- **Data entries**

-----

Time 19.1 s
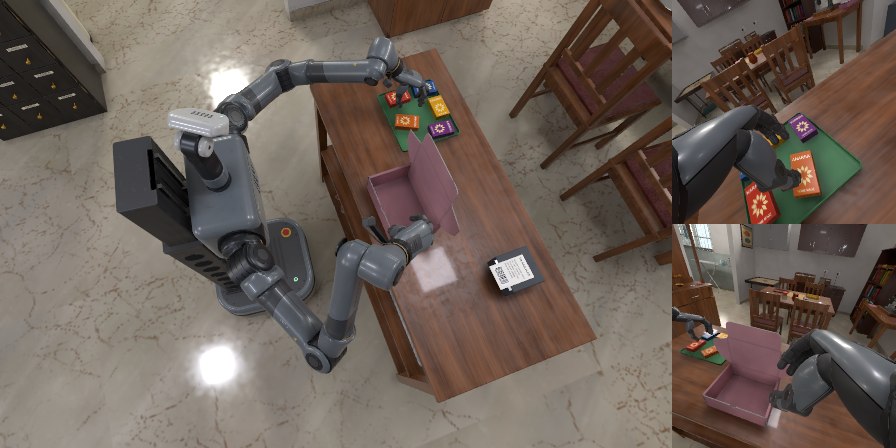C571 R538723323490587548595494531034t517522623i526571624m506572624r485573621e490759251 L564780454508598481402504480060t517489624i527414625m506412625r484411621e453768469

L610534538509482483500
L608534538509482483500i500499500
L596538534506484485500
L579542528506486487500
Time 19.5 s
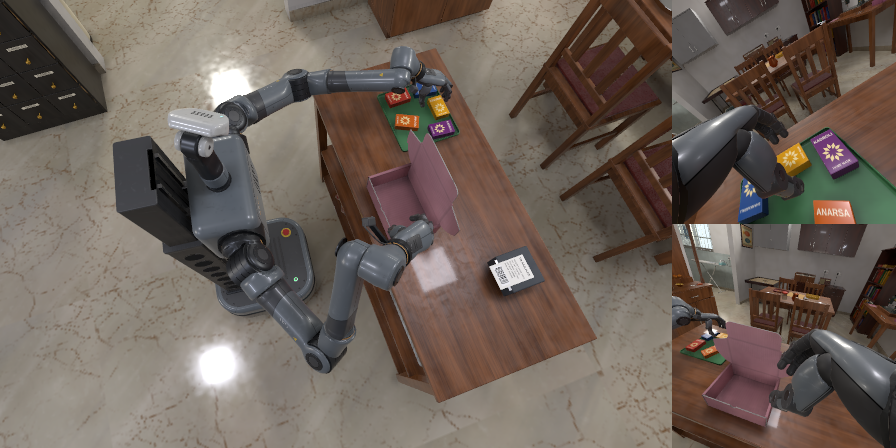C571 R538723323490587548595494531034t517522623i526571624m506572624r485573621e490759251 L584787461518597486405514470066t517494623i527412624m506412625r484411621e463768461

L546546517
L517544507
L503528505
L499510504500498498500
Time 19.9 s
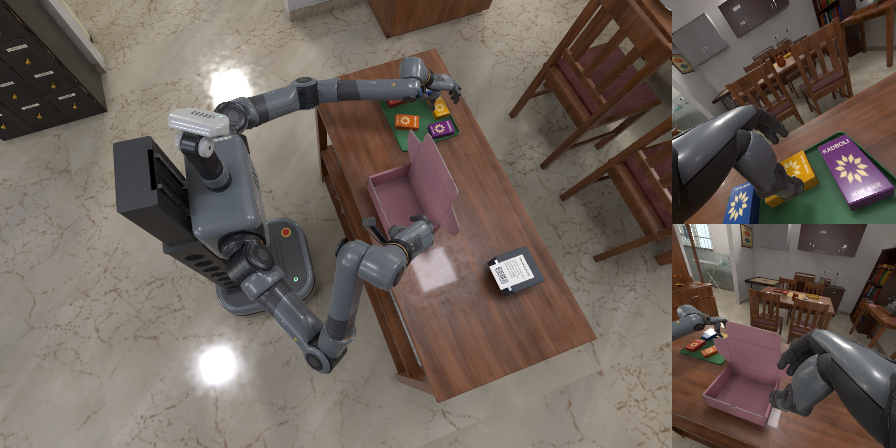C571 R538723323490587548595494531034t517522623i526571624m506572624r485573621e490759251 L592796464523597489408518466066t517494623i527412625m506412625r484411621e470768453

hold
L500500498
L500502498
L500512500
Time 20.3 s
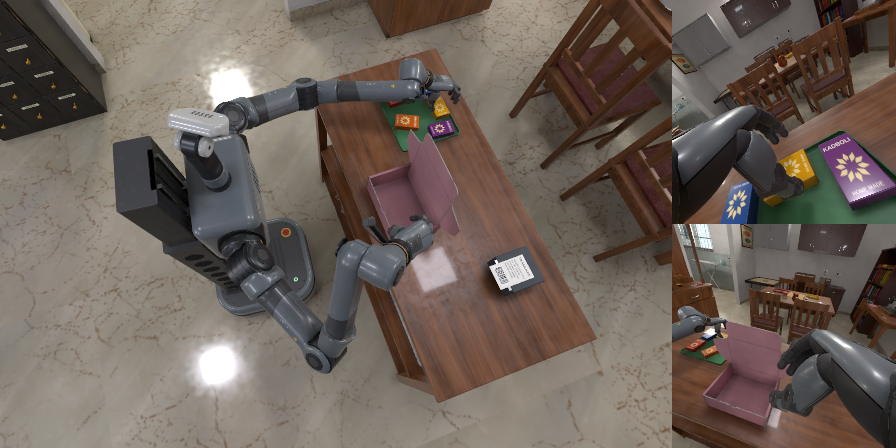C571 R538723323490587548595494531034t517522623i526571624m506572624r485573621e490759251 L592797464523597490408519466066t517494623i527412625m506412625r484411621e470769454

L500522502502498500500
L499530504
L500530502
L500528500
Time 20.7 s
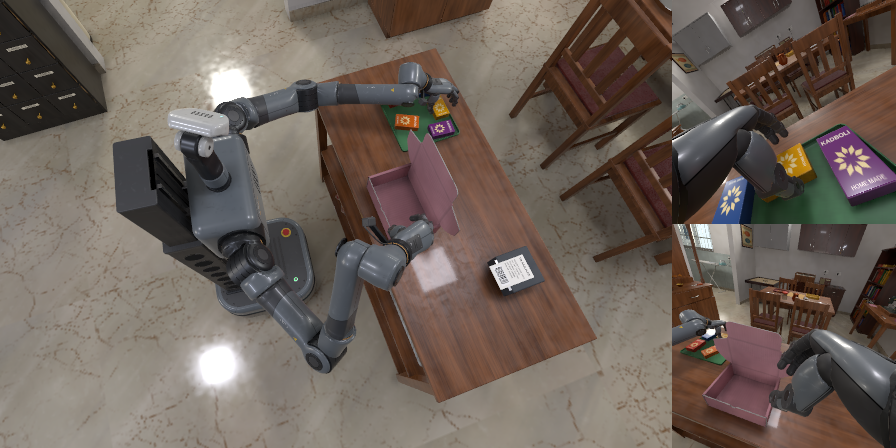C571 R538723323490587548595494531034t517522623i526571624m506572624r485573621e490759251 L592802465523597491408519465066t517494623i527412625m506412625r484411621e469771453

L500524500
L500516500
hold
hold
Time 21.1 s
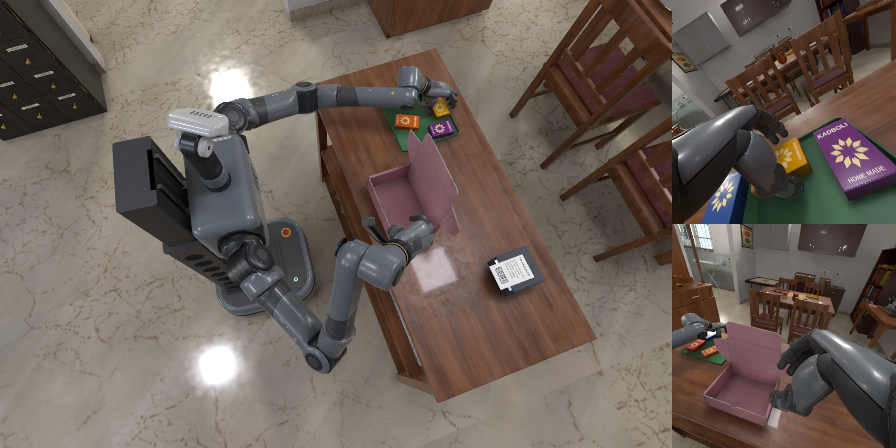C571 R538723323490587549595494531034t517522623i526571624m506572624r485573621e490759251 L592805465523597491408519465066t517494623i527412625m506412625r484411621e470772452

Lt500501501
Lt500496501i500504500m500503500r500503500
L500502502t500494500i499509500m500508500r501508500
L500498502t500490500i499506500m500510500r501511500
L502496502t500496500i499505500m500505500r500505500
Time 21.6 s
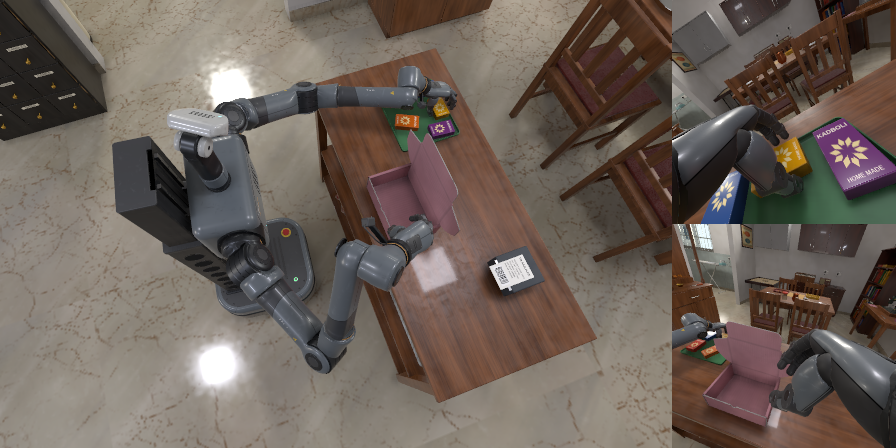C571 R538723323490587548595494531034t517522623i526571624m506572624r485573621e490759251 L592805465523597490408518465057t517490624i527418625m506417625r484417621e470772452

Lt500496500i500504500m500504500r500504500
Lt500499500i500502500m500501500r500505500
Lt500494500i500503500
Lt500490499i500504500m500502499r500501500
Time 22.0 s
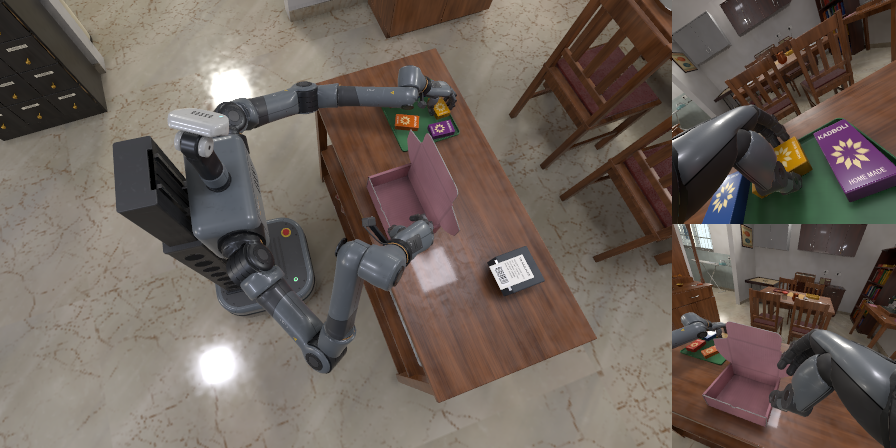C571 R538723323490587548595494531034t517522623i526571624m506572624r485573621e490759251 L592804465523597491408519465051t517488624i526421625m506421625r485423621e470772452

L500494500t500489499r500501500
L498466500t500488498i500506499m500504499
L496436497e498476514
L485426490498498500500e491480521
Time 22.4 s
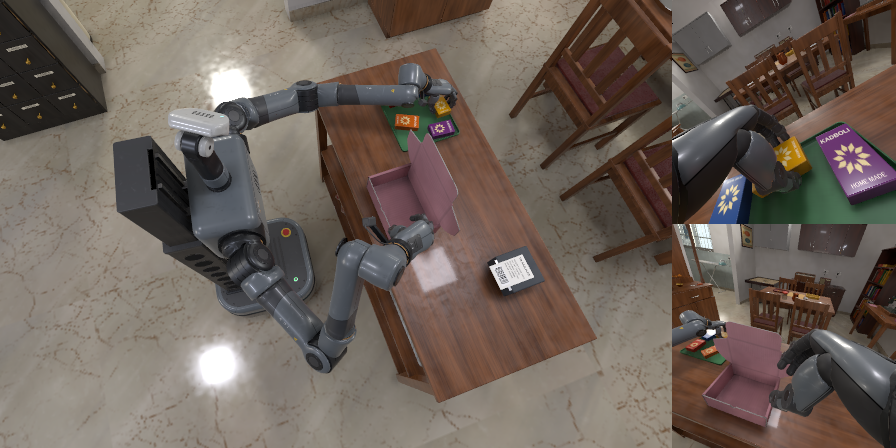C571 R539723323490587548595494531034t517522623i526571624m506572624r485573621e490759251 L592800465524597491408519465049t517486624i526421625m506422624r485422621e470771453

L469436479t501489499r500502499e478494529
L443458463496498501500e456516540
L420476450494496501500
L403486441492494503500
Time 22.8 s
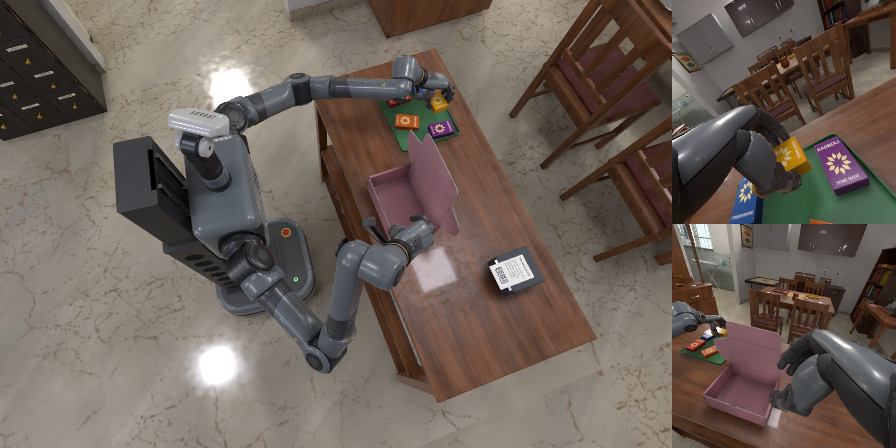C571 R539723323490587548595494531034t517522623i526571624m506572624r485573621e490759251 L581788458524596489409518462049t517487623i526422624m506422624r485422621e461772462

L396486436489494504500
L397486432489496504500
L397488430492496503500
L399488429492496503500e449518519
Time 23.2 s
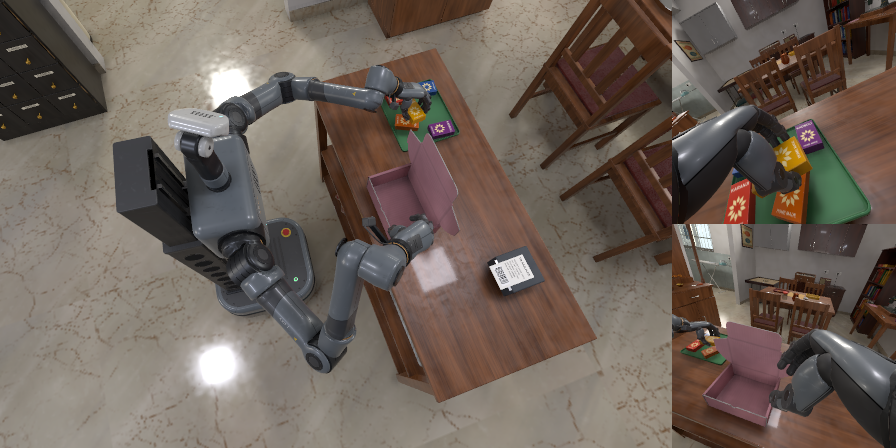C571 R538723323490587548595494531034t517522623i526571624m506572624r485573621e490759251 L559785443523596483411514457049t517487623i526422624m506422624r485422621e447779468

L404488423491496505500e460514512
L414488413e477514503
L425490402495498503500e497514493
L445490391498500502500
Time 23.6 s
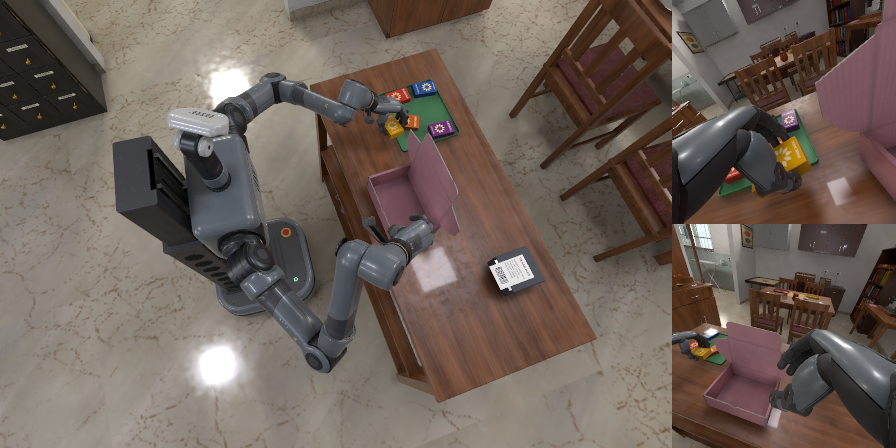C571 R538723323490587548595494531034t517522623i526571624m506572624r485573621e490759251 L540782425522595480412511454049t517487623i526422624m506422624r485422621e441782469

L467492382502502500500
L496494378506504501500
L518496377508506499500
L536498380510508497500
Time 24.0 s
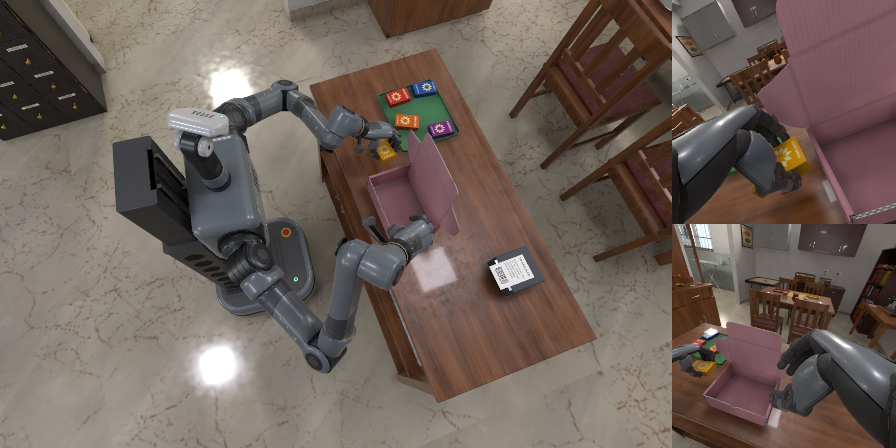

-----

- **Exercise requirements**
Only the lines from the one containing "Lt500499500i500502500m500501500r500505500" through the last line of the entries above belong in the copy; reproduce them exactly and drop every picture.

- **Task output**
Lt500499500i500502500m500501500r500505500
Lt500494500i500503500
Lt500490499i500504500m500502499r500501500
Time 22.0 s
C571 R538723323490587548595494531034t517522623i526571624m506572624r485573621e490759251 L592804465523597491408519465051t517488624i526421625m506421625r485423621e470772452

L500494500t500489499r500501500
L498466500t500488498i500506499m500504499
L496436497e498476514
L485426490498498500500e491480521
Time 22.4 s
C571 R539723323490587548595494531034t517522623i526571624m506572624r485573621e490759251 L592800465524597491408519465049t517486624i526421625m506422624r485422621e470771453

L469436479t501489499r500502499e478494529
L443458463496498501500e456516540
L420476450494496501500
L403486441492494503500
Time 22.8 s
C571 R539723323490587548595494531034t517522623i526571624m506572624r485573621e490759251 L581788458524596489409518462049t517487623i526422624m506422624r485422621e461772462

L396486436489494504500
L397486432489496504500
L397488430492496503500
L399488429492496503500e449518519
Time 23.2 s
C571 R538723323490587548595494531034t517522623i526571624m506572624r485573621e490759251 L559785443523596483411514457049t517487623i526422624m506422624r485422621e447779468

L404488423491496505500e460514512
L414488413e477514503
L425490402495498503500e497514493
L445490391498500502500
Time 23.6 s
C571 R538723323490587548595494531034t517522623i526571624m506572624r485573621e490759251 L540782425522595480412511454049t517487623i526422624m506422624r485422621e441782469

L467492382502502500500
L496494378506504501500
L518496377508506499500
L536498380510508497500
Time 24.0 s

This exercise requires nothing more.